J’irai droit au but : je n’ai pas aimé. Mais alors pas du tout. Pourtant je ne fais pas partie des allergiques aux délires alleniens et à la logorrhée verbale qui va avec. J’ai beaucoup aimé Tout le monde dit I love you et plus récemment Whatever works, par exemple. Dès le générique de début, j’ai craint le pire : en effet, on a droit à une suite d’images de divers célèbres lieux parisiens, dignes d’un guide touristique. De la part d’un réalisateur tel que Woody Allen, je m’attendais à un regard un peu moins cliché. Il ne manquait plus que le béret, la baguette de pain, le camembert et la bouteille de rouge pour que le tableau soit complet. Et la suite n’a pas été en s’améliorant. J’aime les films de Woody Allen avec des héros névrosés, parfaits reflets de leur époque. Mais le plan du retour dans le passé, je n’ai tout simplement pas adhéré. Les rencontres avec tous les artistes de la Belle Epoque sont assez plates et n’apportent finalement pas grand chose. Par ailleurs, comme souvent, lorsque ce n’est pas Woody Allen qui joue le personne principal, on peut être sûr que l’acteur essayera de faire du Woody Allen. Owen Wilson ne déroge pas à la règle, mais on ne peut pas dire que ce soit une franche réussite. Bon de toute façon, sur ce sujet je ne serai guère objective, car j’avoue que je ne supporte pas cet acteur, je crois que c’est physique. Je lui trouve l’air constamment niais et ce n’est encore pas ce film qui me fera changer d’avis.

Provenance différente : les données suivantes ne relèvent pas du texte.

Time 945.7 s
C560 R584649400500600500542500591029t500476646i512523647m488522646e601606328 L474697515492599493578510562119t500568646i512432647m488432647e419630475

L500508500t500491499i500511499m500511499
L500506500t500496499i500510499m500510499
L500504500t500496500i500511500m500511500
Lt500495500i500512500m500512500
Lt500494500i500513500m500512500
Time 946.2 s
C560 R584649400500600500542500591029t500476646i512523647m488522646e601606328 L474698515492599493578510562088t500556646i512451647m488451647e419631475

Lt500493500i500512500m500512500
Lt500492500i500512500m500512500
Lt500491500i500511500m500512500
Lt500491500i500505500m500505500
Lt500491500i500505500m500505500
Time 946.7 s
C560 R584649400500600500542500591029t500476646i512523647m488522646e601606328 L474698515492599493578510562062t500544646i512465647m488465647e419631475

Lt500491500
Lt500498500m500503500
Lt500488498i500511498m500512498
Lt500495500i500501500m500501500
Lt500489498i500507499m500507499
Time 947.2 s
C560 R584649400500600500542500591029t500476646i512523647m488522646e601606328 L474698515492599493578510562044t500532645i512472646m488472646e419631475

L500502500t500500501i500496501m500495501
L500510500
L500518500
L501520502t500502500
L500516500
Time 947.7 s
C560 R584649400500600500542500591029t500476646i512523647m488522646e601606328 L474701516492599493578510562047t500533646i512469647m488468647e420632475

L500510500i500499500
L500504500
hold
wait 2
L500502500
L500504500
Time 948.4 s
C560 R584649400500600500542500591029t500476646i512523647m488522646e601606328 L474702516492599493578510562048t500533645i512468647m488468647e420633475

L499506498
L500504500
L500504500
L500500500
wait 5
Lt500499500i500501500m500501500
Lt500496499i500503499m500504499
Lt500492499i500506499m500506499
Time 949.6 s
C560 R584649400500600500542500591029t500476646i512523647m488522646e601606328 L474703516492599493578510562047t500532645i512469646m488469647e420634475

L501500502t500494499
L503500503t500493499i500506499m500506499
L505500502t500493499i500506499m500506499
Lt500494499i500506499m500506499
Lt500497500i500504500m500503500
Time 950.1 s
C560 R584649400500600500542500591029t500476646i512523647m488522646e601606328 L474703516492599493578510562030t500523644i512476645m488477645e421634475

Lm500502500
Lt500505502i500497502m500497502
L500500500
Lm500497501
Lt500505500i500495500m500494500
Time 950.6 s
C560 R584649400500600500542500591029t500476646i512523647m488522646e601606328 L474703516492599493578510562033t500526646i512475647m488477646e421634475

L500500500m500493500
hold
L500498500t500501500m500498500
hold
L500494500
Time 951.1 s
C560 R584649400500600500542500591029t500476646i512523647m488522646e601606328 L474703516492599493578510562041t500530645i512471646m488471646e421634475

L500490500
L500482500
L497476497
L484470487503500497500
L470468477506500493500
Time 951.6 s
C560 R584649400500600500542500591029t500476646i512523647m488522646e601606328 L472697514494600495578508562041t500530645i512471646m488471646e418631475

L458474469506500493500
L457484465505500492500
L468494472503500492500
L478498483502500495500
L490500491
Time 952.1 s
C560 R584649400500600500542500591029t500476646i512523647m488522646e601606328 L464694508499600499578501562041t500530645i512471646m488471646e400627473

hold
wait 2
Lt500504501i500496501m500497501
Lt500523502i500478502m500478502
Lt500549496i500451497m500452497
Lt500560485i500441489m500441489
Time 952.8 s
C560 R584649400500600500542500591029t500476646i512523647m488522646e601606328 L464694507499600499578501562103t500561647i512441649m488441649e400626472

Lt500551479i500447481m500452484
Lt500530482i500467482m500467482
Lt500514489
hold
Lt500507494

Si les parties nocturnes du film ne m’ont pas convaincue, a contrario les parties diurnes sont les plus divertissantes. A mon sens, les meilleurs moments du films sont les scènes avec les parents d’Ines, des beaufs américains dans toute leur splendeur, ainsi que celles avec Paul, notamment la scène jouissive où Gil parvient à lui clouer le bec en lui disant que son explication des relations entre Rodin et Camille Claudel est erronée. Sans vouloir dévoiler la fin du film, il est évident dès le départ que le couple Gil/Ines n’a pas lieu d’être car comme Gil le dit lui-même, ils sont d’accord sur des détails mais en aucun cas sur les choses importantes. Quant à la prestation de Carla Bruni, RAS, son rôle étant plus que mineur.
Je ne suis absolument pas rentrée dans le film, le thème de la quête de l’Age d’Or et de la sempiternelle question “n’était-ce pas mieux avant ?” n’ayant guère trouvé d’écho chez moi. Mais tout le monde n’est pas de mon avis, et je laisse la parole à Moon Câlinh qui, elle, va vous donner envie d’aller voir le film :
Avant de donner mon avis positif du film, je tiens à préciser que c’est la première fois que je regarde un film de Woody Allen (oui, oui je sais, j’ai certainement manqué quelques chefs d’oeuvres passés du maître…). Donc niveau point de vue, je n’ai pas eu la possibilité de le comparer avec d’autres films de ce réalisateur.
Bon revenons à nos moutons ! Ayant visionnée la bande annonce, je suis restée assez sceptique, « encore un film sur Paris, avec du « so cliché », me suis-je dit.
Et finalement, en arrivant au ciné, ayant raté la séance du film que je devais voir (Priest), je me suis laissée emportée à visionner ce film. Je vous avoue qu’au final, je ne regrette en aucun cas mon choix.
Bon l’intro est effectivement « so cliché », musique à la « french cheese », pendant je ne sais combien de minutes, on nous montre les quartiers so chic de paris (champs Elysées, Montmartre, opéra…), cela tourne en boucle, je me dit « mouais, mouais, ok », on va patienter.
Puis apparaissent le couple « made in usa » représenté par Inez (Rachel McAdams) et le charismatique Gil (Owen Wilson). Depuis “Zoolander”, je vous avoue que j’adore cette acteur, et surtout sa mimique du mec « étonné » et bouche en coeur en prime. Il n’y'a qu’à voir son dernier film comique « Bon à tirer », que je vous conseille vivement si vous ne l’avez toujours pas regardé !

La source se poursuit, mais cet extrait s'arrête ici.